I (and wife) made non-deductible contributions to a TIRA in the years prior to Roth IRAs being available (1990's) Over time, we converted all of my wife's TIRA over to Roth's. I chipped away at converting my TIRAs to Roths but didn't make much progress as I would have had to pay taxes at a higher bracket and the market has done so well over the past ten years that the size of the TIRA kept increasing. Being very aware of the pro-rata rules resulted in not converting my 401k accounts to TIRA, I've been retired for over 20 years. Since I had to take my RMD in 2001, I had to complete the 8606 for the first time in at least 7 years. And I have the ability to make QCDs that count as part of the RMD but are not counted as a TIRA withdrawal for purposes of determining the portion of the withdrawal attributable to the basis (read line 7 of 8606).

Keeping track of the basis in an IRA is no ore complicated than keeping track of a carry forward a capital loss from year to year.
 
Thanks, RE2. I have been using TurboTax for the past several years and it keeps track of everything that goes on the 8606 other than my year end TIRA balances. I agree that it's not hard to do and before I started RMDs I always did the calculations myself as I rarely withdrew any TIRA money.
 
I'd like to think that, today, it's common practice but maybe it is/maybe it isn't.

Our plan delineated post tax contributions. So when we rolled it out : x dollars were immediately rolled to a Roth.
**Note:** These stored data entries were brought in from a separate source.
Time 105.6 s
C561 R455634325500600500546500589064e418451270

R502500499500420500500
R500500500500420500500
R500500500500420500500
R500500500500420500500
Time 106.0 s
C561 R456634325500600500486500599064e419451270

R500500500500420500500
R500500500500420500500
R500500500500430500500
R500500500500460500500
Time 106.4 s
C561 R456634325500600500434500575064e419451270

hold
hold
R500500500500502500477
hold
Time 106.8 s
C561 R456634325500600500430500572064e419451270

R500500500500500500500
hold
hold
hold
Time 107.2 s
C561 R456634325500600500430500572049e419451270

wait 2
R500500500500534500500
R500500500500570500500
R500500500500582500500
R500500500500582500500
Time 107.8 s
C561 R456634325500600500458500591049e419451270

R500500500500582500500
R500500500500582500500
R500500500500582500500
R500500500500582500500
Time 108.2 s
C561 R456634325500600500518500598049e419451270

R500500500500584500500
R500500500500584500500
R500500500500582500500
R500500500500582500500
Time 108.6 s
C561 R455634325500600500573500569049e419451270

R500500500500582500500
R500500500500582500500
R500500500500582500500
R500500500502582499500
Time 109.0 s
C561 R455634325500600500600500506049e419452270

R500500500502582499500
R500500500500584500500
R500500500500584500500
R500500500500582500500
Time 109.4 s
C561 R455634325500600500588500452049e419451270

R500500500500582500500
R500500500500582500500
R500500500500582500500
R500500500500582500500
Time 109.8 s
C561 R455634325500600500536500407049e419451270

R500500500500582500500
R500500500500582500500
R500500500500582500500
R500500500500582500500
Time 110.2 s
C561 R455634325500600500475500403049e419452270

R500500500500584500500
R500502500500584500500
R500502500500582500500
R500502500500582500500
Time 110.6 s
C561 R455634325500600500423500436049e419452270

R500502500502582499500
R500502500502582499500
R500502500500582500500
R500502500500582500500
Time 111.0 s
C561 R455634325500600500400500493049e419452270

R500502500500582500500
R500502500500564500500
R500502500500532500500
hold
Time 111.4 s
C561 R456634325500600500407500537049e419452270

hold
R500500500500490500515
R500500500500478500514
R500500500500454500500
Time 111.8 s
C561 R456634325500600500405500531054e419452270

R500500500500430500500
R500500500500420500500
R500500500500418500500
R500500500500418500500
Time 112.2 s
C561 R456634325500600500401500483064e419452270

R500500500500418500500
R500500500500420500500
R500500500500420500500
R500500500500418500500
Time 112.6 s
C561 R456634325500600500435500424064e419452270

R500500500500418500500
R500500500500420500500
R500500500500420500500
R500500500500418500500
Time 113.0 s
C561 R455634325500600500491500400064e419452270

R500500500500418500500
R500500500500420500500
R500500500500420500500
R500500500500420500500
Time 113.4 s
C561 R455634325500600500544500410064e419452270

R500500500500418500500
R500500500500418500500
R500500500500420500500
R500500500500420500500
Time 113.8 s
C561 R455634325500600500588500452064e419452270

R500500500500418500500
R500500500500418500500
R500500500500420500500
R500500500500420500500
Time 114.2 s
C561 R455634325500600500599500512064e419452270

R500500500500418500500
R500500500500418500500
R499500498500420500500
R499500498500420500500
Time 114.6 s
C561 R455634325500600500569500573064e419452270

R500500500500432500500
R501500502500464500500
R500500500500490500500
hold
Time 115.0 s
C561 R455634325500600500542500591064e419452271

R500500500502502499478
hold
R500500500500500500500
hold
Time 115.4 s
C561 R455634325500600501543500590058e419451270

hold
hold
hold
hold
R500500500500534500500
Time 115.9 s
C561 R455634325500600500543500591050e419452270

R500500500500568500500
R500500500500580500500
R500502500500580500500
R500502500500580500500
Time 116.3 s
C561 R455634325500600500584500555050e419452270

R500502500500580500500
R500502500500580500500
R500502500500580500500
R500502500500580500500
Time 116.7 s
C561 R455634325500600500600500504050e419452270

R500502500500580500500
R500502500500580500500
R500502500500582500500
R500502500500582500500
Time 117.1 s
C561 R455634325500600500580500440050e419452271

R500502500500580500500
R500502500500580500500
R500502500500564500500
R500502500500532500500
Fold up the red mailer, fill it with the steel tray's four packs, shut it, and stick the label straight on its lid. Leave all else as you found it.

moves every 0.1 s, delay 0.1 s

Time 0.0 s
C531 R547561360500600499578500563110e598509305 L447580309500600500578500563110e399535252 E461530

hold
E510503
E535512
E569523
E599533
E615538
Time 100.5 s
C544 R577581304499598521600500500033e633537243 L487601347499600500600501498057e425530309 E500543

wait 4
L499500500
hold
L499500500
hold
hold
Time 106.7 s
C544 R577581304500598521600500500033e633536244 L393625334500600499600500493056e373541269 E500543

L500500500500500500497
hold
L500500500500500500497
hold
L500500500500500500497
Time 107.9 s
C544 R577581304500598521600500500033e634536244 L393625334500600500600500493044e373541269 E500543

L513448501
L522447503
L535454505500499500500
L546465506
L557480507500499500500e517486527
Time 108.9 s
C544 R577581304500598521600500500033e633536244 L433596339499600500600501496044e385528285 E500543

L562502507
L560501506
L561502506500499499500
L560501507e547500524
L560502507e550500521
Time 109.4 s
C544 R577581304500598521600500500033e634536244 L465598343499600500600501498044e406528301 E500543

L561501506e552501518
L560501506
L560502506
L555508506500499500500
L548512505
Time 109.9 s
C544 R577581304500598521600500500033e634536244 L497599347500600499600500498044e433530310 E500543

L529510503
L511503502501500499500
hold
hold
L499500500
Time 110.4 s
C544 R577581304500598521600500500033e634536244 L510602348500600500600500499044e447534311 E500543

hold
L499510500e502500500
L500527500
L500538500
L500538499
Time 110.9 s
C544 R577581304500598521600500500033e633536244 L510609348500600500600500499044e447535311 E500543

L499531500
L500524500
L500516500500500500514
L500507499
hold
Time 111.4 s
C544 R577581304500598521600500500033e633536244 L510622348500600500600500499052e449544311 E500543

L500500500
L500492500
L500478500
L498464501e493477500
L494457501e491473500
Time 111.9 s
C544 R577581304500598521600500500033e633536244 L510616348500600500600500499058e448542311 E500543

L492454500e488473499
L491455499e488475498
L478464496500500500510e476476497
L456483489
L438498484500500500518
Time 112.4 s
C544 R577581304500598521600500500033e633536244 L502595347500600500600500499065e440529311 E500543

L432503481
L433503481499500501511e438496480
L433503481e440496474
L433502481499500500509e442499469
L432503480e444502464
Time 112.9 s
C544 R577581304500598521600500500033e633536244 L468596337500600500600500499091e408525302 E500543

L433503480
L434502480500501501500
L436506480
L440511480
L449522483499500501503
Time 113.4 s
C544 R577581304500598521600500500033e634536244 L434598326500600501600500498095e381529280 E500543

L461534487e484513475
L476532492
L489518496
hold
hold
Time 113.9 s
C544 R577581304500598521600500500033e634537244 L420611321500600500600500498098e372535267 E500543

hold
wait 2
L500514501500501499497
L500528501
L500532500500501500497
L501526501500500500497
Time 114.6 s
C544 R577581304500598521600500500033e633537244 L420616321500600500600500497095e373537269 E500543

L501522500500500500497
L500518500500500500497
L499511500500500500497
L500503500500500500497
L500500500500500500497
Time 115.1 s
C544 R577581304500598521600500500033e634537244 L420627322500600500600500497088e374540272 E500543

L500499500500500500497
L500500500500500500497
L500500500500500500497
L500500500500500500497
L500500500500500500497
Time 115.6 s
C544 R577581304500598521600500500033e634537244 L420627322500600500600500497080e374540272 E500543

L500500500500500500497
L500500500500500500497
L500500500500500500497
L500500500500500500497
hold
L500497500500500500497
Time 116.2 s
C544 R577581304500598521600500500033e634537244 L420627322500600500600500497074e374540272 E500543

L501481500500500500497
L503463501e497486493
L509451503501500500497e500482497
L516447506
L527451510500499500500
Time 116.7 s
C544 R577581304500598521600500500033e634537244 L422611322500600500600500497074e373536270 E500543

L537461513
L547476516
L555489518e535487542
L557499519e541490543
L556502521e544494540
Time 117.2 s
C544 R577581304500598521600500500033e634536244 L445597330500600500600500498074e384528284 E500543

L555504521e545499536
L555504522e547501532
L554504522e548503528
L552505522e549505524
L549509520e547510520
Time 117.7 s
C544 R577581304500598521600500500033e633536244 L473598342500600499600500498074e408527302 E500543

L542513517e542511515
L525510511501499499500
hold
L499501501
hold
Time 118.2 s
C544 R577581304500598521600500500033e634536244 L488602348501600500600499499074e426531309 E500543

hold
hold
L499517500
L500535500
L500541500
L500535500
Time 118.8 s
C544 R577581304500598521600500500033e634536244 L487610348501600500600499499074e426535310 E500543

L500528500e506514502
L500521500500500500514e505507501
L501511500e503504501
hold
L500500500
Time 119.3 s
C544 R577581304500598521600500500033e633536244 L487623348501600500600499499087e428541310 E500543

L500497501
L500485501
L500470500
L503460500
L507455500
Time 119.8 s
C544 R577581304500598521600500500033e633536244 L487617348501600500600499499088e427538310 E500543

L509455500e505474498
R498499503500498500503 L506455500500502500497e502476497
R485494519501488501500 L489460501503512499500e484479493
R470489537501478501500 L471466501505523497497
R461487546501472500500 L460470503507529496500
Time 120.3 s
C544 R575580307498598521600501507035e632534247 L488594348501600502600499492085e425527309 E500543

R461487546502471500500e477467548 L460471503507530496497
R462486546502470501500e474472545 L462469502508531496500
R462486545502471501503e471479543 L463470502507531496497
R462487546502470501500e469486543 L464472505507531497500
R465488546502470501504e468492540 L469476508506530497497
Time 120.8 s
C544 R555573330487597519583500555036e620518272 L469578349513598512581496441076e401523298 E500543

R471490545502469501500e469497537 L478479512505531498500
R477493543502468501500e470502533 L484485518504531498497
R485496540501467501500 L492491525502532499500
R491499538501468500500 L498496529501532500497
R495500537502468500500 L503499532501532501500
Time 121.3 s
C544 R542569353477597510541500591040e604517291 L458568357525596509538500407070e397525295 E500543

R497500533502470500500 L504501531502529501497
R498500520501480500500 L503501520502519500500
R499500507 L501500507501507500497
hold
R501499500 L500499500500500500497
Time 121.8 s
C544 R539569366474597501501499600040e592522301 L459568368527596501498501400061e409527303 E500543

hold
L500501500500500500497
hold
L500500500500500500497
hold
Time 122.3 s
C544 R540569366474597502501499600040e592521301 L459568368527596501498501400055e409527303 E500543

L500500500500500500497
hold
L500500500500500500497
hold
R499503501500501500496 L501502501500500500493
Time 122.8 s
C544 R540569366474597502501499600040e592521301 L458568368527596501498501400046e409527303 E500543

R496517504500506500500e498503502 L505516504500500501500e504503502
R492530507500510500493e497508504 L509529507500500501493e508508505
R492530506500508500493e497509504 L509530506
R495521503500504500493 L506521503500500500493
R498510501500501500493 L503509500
The CGs of that portion were added to the amount of the pretax dollars and rolled into a T-IRA. We discussed it a lot at the brokerage and at first was done incorrectly but I called and called until it was re-done correctly.

One 1099R form came out and one line was for the post tax dollars and the other for everything else with correct codes. Worked out.
 
i used macintax/turbo tax since the early 90's. It saved all my forms as pdf docs. So I had all but one of the 8606 forms when I did nondeductible contribution rollovers to the Roth, tax free.
 
I did the 8606 for me and wife. Our contributions were less than 40000 apiece. It was more of a pia than worth it. Tax saved not much. You have to pro rate it every year. I finally gave up and just included it in trad Ira.